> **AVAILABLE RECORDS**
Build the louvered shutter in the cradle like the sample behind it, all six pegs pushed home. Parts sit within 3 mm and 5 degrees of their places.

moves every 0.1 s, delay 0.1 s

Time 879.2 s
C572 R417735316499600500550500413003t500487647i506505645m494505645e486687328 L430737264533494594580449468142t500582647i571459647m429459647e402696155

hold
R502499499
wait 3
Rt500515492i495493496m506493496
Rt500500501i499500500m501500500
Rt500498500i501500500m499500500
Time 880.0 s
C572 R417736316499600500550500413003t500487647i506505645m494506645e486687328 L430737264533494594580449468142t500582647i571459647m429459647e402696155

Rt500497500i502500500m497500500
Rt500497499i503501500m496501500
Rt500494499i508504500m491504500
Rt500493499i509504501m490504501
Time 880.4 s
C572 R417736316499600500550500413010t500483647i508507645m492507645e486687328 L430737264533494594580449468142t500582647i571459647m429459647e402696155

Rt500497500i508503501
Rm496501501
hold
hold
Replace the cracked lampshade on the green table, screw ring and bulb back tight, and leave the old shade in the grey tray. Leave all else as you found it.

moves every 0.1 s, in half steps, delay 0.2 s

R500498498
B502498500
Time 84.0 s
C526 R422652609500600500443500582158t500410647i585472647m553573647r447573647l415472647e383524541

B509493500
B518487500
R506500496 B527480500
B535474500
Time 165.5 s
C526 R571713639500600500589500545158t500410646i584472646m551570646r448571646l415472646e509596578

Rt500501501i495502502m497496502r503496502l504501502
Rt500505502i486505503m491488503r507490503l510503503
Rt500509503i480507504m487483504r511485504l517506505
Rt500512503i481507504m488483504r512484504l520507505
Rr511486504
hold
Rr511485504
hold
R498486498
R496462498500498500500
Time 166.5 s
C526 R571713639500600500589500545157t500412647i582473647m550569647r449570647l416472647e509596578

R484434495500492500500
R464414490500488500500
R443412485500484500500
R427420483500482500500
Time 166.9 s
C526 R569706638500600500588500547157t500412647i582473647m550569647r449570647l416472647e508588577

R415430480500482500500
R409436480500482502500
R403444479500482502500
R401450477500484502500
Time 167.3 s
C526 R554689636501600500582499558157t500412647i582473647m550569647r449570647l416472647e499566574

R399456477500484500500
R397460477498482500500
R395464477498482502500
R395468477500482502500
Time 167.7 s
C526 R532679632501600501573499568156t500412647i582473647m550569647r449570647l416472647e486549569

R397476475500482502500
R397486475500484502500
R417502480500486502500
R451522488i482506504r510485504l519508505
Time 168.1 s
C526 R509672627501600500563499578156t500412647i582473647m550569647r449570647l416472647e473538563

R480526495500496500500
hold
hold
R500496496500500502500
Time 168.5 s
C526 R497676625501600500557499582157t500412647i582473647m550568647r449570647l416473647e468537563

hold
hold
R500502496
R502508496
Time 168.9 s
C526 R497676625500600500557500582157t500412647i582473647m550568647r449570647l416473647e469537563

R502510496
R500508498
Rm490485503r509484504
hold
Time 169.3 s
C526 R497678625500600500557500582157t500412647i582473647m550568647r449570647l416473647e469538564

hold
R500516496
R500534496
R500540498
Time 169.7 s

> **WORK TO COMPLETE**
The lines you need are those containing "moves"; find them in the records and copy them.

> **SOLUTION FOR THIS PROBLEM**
moves every 0.1 s, delay 0.1 s
moves every 0.1 s, in half steps, delay 0.2 s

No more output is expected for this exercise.